Tenant Didn’t Move Out at the End of the Lease: What Happens Now?

by | Feb 7, 2011 | Rental Property Management Tips

While many landlords fear that a tenant will leave before the lease expires, it is also common for the tenant to remain in the rental beyond the term of the lease.  This “hold-over” tenancy can present a number of disadvantages for a landlord:

Eviction and other disputes may be governed under special  hold-over tenancy rules rather than the tenancy agreement.

The landlord may lose control of when the tenant moves out and creates a vacancy, which could be at a time when it is difficult to get a new tenant in.

Scheduled maintenance, which is easier to perform in a vacant unit, may have to be postponed.

Restrictions may prevent the landlord from raising the rent during the period of the hold-over, or for a longer time in some cases.

WORST CASE SCENARIO:  The landlord has promised the rental property to someone else, but the existing tenant was not planning to move out.  The landlord could be liable to the new tenant for the costs of housing and storage while waiting for the rental to become available. 

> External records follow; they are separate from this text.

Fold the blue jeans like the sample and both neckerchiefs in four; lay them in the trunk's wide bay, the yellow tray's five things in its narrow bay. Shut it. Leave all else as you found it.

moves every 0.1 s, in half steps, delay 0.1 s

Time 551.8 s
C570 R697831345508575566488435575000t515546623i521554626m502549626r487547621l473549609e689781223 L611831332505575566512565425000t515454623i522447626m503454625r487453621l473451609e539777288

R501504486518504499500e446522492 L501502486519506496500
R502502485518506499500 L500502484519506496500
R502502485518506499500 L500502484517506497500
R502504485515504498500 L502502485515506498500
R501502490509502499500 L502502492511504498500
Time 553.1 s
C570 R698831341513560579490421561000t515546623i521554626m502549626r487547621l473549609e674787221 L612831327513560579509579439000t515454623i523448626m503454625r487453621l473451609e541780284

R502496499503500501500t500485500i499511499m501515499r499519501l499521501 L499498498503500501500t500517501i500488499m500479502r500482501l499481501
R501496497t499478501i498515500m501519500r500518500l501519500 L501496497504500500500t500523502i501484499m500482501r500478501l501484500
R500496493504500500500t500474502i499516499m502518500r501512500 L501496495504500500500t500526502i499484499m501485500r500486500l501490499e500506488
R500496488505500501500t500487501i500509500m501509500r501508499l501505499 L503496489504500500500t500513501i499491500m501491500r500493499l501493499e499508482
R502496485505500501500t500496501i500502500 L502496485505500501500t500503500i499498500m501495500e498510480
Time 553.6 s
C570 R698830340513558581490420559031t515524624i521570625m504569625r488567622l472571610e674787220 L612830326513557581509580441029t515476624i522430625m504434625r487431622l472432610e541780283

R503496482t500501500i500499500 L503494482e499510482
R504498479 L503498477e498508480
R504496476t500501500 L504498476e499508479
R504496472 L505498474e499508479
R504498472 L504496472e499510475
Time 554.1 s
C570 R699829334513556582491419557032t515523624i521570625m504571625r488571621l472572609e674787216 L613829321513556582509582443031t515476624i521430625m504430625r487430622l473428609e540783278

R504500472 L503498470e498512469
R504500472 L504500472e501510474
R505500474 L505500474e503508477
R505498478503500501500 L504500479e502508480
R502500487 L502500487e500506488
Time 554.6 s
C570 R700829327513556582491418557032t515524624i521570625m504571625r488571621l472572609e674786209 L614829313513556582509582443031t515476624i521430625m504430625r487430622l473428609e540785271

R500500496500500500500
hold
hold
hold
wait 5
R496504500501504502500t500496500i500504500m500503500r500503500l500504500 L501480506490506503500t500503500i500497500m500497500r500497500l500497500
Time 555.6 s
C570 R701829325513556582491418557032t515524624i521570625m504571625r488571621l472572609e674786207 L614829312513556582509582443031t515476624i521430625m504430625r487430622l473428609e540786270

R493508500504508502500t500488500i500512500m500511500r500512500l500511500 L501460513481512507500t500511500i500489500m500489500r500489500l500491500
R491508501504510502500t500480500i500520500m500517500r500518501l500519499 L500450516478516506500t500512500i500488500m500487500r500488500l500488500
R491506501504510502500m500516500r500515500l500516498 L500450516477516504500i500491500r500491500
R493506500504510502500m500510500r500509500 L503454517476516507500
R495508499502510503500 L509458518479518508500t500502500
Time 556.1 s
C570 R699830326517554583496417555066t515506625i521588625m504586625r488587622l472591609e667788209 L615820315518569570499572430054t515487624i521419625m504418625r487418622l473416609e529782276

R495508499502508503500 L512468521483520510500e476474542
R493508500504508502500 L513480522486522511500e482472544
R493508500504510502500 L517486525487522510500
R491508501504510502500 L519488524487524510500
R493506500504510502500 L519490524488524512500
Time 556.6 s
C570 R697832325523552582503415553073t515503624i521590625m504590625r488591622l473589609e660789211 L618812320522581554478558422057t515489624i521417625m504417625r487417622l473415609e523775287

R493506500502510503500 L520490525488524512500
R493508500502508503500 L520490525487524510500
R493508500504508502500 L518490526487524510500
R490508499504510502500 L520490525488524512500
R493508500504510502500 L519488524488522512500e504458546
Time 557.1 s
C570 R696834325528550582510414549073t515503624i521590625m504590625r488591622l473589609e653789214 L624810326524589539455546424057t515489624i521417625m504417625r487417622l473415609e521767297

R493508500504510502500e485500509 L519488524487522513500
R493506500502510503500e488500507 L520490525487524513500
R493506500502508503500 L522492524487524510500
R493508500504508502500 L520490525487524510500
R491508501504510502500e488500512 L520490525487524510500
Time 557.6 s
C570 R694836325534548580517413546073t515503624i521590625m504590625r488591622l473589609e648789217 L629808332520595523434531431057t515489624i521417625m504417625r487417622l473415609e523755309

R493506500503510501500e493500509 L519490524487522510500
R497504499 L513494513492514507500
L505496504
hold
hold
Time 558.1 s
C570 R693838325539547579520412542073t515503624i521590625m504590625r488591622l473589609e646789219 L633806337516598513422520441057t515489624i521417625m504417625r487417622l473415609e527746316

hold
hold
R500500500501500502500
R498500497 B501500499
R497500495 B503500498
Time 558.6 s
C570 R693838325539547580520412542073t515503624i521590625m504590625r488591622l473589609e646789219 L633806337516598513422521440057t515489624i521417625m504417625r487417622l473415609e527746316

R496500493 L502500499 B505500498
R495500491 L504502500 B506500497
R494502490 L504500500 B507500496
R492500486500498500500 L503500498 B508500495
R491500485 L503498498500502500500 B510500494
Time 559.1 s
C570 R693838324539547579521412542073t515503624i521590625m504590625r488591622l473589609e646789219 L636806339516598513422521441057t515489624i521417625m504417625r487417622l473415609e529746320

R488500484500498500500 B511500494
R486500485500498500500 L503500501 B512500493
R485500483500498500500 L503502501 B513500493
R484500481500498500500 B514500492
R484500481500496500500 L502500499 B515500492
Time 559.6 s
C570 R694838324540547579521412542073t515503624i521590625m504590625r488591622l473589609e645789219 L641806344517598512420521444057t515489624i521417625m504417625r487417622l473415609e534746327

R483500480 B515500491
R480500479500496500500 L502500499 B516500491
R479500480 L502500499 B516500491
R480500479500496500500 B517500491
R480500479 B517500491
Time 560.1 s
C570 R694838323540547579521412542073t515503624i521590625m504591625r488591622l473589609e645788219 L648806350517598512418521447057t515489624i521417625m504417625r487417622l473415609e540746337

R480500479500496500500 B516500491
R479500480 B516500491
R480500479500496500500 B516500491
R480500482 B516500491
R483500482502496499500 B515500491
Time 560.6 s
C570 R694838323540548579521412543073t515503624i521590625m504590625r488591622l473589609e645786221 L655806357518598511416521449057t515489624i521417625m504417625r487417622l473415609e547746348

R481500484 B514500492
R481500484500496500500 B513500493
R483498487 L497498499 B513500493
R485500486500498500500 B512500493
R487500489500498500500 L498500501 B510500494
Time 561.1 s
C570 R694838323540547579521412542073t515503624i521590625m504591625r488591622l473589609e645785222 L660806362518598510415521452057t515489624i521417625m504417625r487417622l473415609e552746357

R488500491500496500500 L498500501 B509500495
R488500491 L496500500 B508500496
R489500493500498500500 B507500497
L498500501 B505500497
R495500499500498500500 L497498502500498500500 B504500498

The laws governing hold-over tenancies vary, but in most cases the tenancy becomes a month-to-month arrangement, and subject to those rules.  For instance, the landlord may have to offer 30-days notice to terminate or change the lease terms, and a tenant can give a 30-day notice and move out.  By accepting rent from the tenant after the lease has expired, the landlord may be consenting to a hold-over tenancy.

LANDLORD TIP:  The best course of action is to contact the existing tenant about 60 days before the end of the lease and find out their intentions. 

Having that statement in writing helps if the landlord ends up in a legal dispute with a new tenant over possession of the rental property. 

If the landlord does not like the existing tenant and wants to end the tenancy at the lease term, the landlord may have to take legal steps to re-gain possession, so it’s good to know well in advance what they may be facing.  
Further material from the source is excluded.